The cover of my book is a self-portrait of my son. He is an amazing artist and I felt that the picture conveyed a dark mood and feeling. He didn’t draw this specifically for my book, this was an art piece he had done several years prior to my writing, but it seemed to fit perfectly. The fascinating example of the right side of the brain controlling the left side of the body was pointed out to me by a friend in the psychology field. The right side of the face in the illustration is in shadow, the left side of the brain, that controls the right side of the body, is responsible for understanding and use of language, memory, and detailed analysis of information. During my son’s darkest times, his ability to communicate and interpret information was poor or I could say shadowed. The artwork depicts this state of mind beautifully. I choose the back cover picture of a phoenix because this is how I see my son, “a powerful being with the strength and ability to rise above harrowing and tragic circumstances and recreate himself.” The covers have a mixture of dark and light, creating an element that is a thread throughout the book. I had specific ideas of how I wanted the cover to work and my graphic design team helped me with the final product.
What are you currently working on?
I am working on the biography of Dr. Erik Larsen, a man whose life spans nine decades. Born into a working class family in Denmark, Erik Larsen would have become a civil servant or tradesperson, with no hope of higher education. Luckily his family immigrated to the United States when he was two years old. Dr. Larsen later went to medical school and was drafted into the army during the Korean War, where he served as a surgeon in the first M.A.S.H. unit. He continued to deliver outstanding medical service in the United States over the next fifty years and was eventually knighted by the king of Denmark.
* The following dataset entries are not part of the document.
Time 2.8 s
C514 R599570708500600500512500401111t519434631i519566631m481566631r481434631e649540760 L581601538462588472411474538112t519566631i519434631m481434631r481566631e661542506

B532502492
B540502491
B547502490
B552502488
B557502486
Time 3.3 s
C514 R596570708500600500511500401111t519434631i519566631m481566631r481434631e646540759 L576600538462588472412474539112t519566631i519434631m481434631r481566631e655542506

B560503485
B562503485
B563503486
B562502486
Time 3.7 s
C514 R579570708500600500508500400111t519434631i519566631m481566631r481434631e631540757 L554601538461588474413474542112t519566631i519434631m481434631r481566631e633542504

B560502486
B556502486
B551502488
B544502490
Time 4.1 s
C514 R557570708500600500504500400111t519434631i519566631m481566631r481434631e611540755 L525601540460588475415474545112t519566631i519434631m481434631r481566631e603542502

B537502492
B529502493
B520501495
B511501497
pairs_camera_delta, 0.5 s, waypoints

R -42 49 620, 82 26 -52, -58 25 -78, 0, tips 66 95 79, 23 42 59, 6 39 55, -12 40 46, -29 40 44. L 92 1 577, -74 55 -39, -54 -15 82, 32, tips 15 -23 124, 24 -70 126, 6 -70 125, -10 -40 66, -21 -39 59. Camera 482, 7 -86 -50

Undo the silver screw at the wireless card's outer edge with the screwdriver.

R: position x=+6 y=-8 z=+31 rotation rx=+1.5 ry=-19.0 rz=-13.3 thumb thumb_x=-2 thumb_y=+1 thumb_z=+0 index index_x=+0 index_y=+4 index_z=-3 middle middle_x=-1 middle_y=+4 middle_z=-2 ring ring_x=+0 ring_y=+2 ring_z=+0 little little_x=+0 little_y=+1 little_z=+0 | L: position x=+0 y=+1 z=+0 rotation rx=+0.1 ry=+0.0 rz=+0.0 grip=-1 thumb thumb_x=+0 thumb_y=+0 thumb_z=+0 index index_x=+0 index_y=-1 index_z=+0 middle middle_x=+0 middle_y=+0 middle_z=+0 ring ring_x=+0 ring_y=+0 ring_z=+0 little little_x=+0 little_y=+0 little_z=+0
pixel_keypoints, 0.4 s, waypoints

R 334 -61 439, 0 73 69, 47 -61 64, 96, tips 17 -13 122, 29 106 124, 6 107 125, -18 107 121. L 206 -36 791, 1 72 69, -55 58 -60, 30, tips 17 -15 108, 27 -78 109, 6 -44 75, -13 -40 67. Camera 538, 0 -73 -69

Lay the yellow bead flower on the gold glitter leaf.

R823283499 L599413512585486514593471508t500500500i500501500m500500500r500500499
Where in your home do you like to write and what is your process?
I have an office at home that I write in. I enjoy writing in the morning when everyone has left for school or work and the house is quiet.
Do you stick with just one genre?
For the time being I am writing biographies or memoirs. I enjoy writing about inspirational people who have made a difference in somebody’s life.
Is there a particular hobby you enjoy when you’re not writing?
I love to read, but I don’t do it often enough. I can become an obsessive reader and not want to put a book down, so I have to limit myself. I also do Pilates and play tennis in a league.
Is there a favorite food or drink you like to enjoy while writing?
I enjoy munching on Fritos when I work.
A Message from indieBRAG:
We are delighted that Stephanie has chosen to interview Theresa Larsen who is the author of, Cutting the Soul: A journey into the mental illness of a teenager through the eyes of his mother, our medallion honoree at indieBRAG . To be awarded a B.R.A.G. Medallion TM, a book must receive unanimous approval by a group of our readers. It is a daunting hurdle and it serves to reaffirm that a book such as, Cutting the Soul: A journey into the mental illness of a teenager through the eyes of his mother, merits the investment of a reader’s time and money.